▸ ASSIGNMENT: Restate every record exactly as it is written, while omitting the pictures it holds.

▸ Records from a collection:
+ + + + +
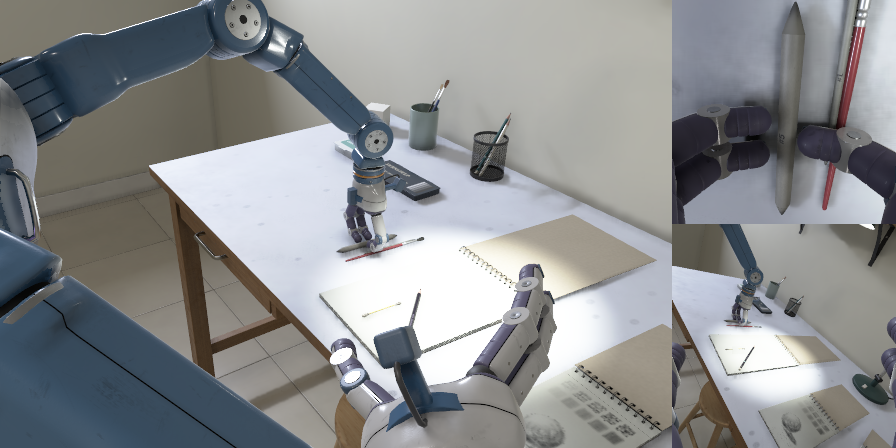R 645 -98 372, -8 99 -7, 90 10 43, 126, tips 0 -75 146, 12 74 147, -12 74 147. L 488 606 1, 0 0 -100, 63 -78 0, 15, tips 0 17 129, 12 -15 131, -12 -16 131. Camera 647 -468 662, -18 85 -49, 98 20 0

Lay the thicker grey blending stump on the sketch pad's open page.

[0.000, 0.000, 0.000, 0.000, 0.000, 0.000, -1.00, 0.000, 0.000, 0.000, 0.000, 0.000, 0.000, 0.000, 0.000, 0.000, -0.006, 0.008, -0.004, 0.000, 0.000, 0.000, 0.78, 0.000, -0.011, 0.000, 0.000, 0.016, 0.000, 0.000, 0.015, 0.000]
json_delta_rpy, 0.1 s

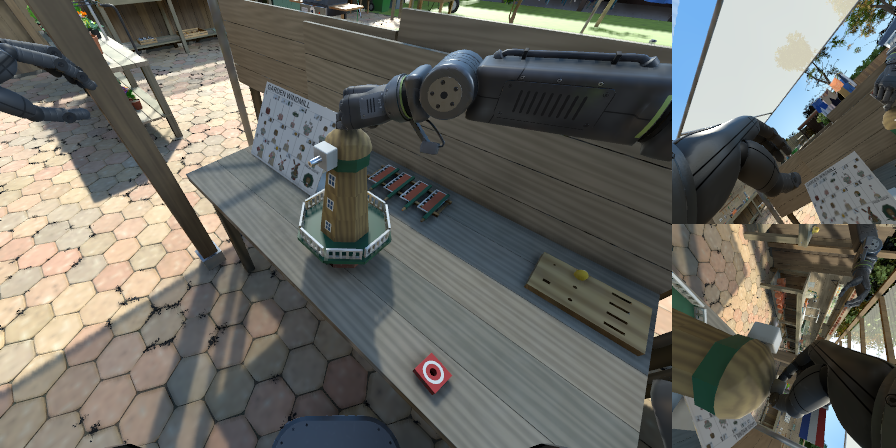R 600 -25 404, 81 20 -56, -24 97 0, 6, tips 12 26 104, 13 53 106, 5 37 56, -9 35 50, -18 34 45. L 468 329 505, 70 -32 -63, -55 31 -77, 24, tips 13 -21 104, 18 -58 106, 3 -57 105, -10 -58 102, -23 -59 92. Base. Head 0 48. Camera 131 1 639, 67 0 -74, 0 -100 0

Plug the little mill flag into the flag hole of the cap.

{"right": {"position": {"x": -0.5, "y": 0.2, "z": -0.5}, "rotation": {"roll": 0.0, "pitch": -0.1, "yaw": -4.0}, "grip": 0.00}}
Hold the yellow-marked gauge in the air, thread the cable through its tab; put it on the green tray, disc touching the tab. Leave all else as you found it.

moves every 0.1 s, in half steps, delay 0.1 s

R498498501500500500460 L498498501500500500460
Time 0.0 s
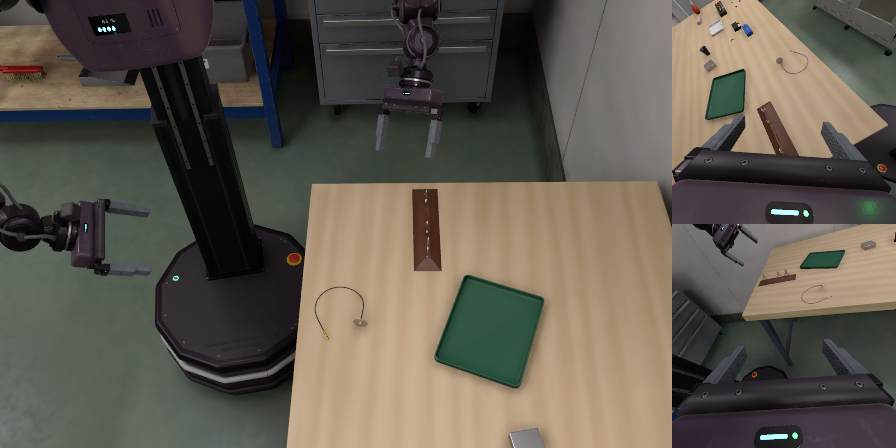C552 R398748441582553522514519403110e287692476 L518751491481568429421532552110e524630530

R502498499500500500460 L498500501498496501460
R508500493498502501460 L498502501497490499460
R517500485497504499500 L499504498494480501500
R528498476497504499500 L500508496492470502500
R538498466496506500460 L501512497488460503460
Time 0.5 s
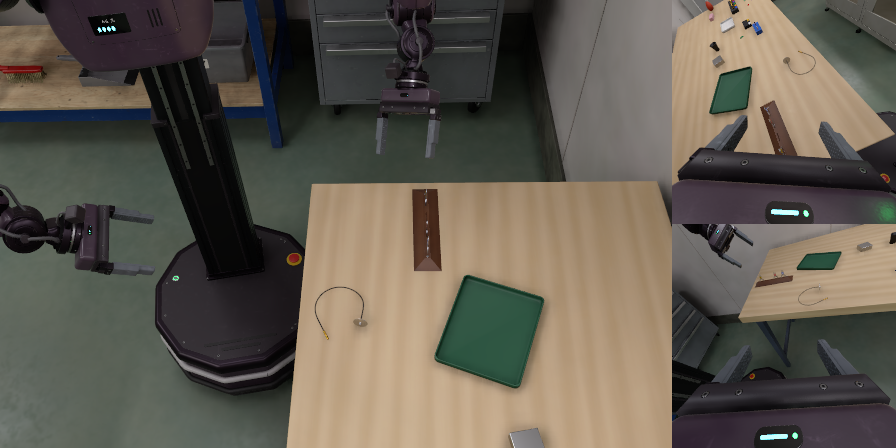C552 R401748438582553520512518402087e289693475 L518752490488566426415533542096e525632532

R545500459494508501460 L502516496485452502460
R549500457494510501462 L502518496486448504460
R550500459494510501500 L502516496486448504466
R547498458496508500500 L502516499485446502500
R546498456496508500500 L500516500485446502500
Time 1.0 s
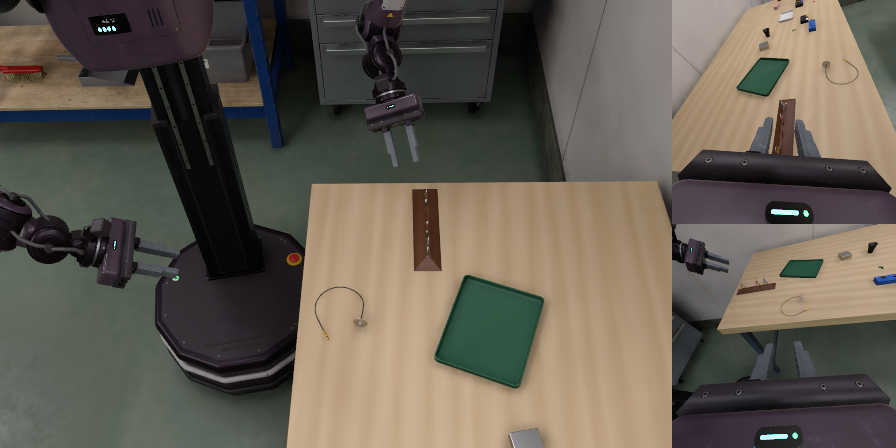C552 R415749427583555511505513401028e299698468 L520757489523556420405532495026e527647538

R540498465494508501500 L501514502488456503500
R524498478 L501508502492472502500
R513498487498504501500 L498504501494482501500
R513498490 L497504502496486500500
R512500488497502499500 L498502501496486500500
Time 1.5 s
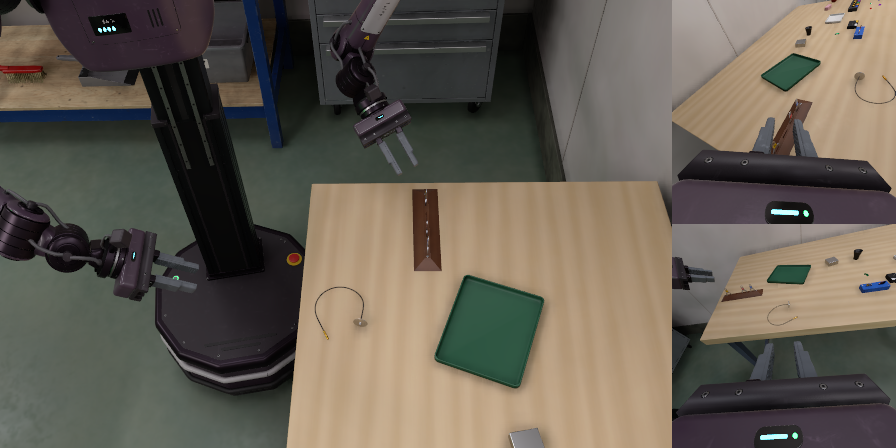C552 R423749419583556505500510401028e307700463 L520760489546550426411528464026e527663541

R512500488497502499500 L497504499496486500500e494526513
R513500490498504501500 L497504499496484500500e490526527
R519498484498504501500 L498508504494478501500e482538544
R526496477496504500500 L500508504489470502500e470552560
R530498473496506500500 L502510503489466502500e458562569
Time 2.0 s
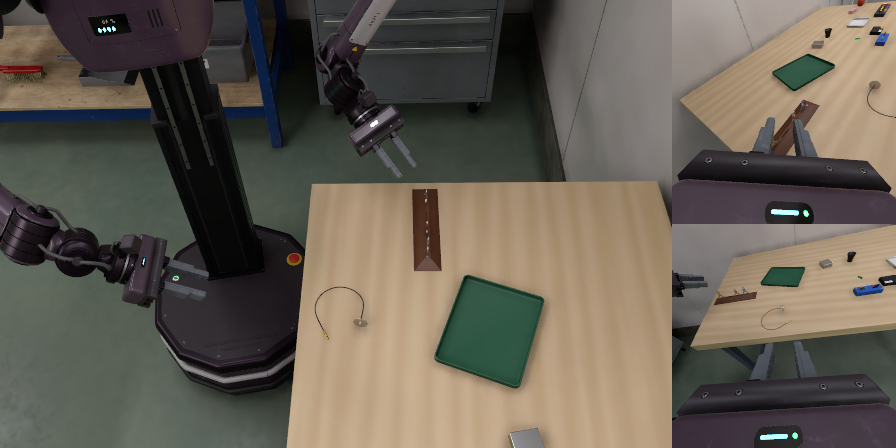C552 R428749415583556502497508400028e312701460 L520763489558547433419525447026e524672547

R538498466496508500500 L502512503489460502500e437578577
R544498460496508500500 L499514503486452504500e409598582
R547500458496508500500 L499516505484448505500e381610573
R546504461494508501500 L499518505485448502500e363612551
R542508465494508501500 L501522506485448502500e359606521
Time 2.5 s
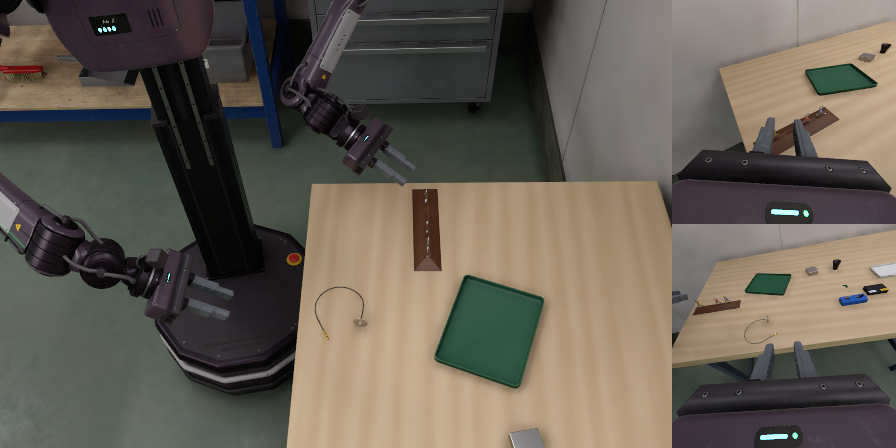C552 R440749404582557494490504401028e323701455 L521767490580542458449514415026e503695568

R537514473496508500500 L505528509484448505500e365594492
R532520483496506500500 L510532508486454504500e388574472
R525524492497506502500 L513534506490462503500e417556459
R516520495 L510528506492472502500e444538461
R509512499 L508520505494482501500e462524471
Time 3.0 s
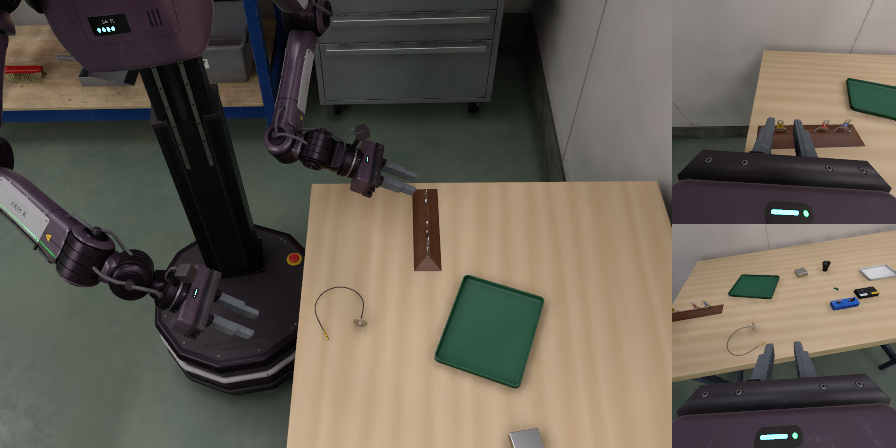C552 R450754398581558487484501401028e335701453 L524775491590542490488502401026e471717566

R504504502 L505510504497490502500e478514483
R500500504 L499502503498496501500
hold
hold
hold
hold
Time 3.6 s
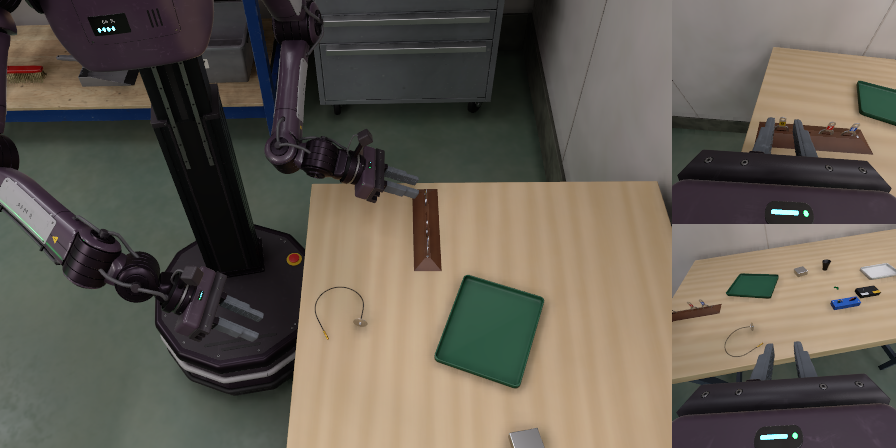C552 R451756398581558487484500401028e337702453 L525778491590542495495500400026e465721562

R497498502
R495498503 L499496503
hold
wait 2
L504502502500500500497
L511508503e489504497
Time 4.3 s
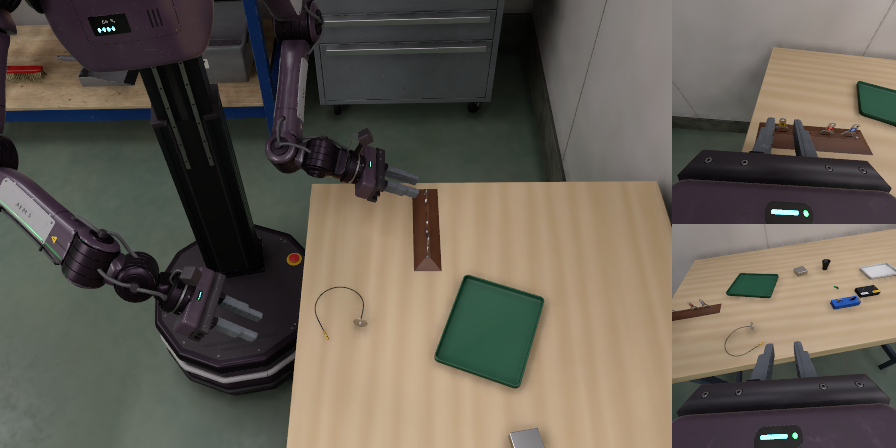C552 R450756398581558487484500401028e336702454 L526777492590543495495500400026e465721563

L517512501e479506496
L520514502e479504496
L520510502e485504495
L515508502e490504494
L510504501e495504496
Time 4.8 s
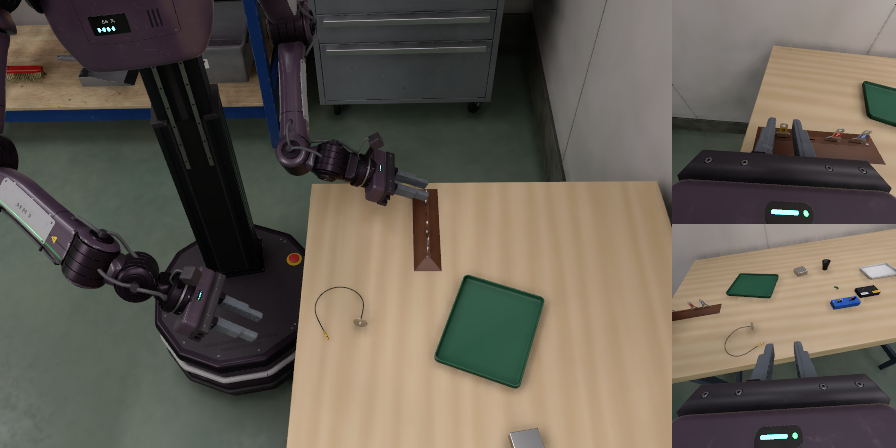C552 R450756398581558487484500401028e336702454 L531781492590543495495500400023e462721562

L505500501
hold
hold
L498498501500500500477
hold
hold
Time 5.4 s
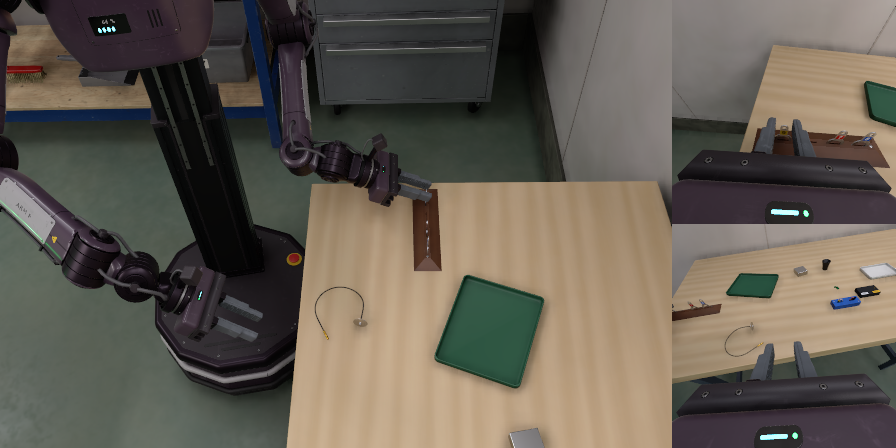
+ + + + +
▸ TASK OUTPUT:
R 645 -98 372, -8 99 -7, 90 10 43, 126, tips 0 -75 146, 12 74 147, -12 74 147. L 488 606 1, 0 0 -100, 63 -78 0, 15, tips 0 17 129, 12 -15 131, -12 -16 131. Camera 647 -468 662, -18 85 -49, 98 20 0

Lay the thicker grey blending stump on the sketch pad's open page.

[0.000, 0.000, 0.000, 0.000, 0.000, 0.000, -1.00, 0.000, 0.000, 0.000, 0.000, 0.000, 0.000, 0.000, 0.000, 0.000, -0.006, 0.008, -0.004, 0.000, 0.000, 0.000, 0.78, 0.000, -0.011, 0.000, 0.000, 0.016, 0.000, 0.000, 0.015, 0.000]
json_delta_rpy, 0.1 s

R 600 -25 404, 81 20 -56, -24 97 0, 6, tips 12 26 104, 13 53 106, 5 37 56, -9 35 50, -18 34 45. L 468 329 505, 70 -32 -63, -55 31 -77, 24, tips 13 -21 104, 18 -58 106, 3 -57 105, -10 -58 102, -23 -59 92. Base. Head 0 48. Camera 131 1 639, 67 0 -74, 0 -100 0

Plug the little mill flag into the flag hole of the cap.

{"right": {"position": {"x": -0.5, "y": 0.2, "z": -0.5}, "rotation": {"roll": 0.0, "pitch": -0.1, "yaw": -4.0}, "grip": 0.00}}
Hold the yellow-marked gauge in the air, thread the cable through its tab; put it on the green tray, disc touching the tab. Leave all else as you found it.

moves every 0.1 s, in half steps, delay 0.1 s

R498498501500500500460 L498498501500500500460
Time 0.0 s
C552 R398748441582553522514519403110e287692476 L518751491481568429421532552110e524630530

R502498499500500500460 L498500501498496501460
R508500493498502501460 L498502501497490499460
R517500485497504499500 L499504498494480501500
R528498476497504499500 L500508496492470502500
R538498466496506500460 L501512497488460503460
Time 0.5 s
C552 R401748438582553520512518402087e289693475 L518752490488566426415533542096e525632532

R545500459494508501460 L502516496485452502460
R549500457494510501462 L502518496486448504460
R550500459494510501500 L502516496486448504466
R547498458496508500500 L502516499485446502500
R546498456496508500500 L500516500485446502500
Time 1.0 s
C552 R415749427583555511505513401028e299698468 L520757489523556420405532495026e527647538

R540498465494508501500 L501514502488456503500
R524498478 L501508502492472502500
R513498487498504501500 L498504501494482501500
R513498490 L497504502496486500500
R512500488497502499500 L498502501496486500500
Time 1.5 s
C552 R423749419583556505500510401028e307700463 L520760489546550426411528464026e527663541

R512500488497502499500 L497504499496486500500e494526513
R513500490498504501500 L497504499496484500500e490526527
R519498484498504501500 L498508504494478501500e482538544
R526496477496504500500 L500508504489470502500e470552560
R530498473496506500500 L502510503489466502500e458562569
Time 2.0 s
C552 R428749415583556502497508400028e312701460 L520763489558547433419525447026e524672547

R538498466496508500500 L502512503489460502500e437578577
R544498460496508500500 L499514503486452504500e409598582
R547500458496508500500 L499516505484448505500e381610573
R546504461494508501500 L499518505485448502500e363612551
R542508465494508501500 L501522506485448502500e359606521
Time 2.5 s
C552 R440749404582557494490504401028e323701455 L521767490580542458449514415026e503695568

R537514473496508500500 L505528509484448505500e365594492
R532520483496506500500 L510532508486454504500e388574472
R525524492497506502500 L513534506490462503500e417556459
R516520495 L510528506492472502500e444538461
R509512499 L508520505494482501500e462524471
Time 3.0 s
C552 R450754398581558487484501401028e335701453 L524775491590542490488502401026e471717566

R504504502 L505510504497490502500e478514483
R500500504 L499502503498496501500
hold
hold
hold
hold
Time 3.6 s
C552 R451756398581558487484500401028e337702453 L525778491590542495495500400026e465721562

R497498502
R495498503 L499496503
hold
wait 2
L504502502500500500497
L511508503e489504497
Time 4.3 s
C552 R450756398581558487484500401028e336702454 L526777492590543495495500400026e465721563

L517512501e479506496
L520514502e479504496
L520510502e485504495
L515508502e490504494
L510504501e495504496
Time 4.8 s
C552 R450756398581558487484500401028e336702454 L531781492590543495495500400023e462721562

L505500501
hold
hold
L498498501500500500477
hold
hold
Time 5.4 s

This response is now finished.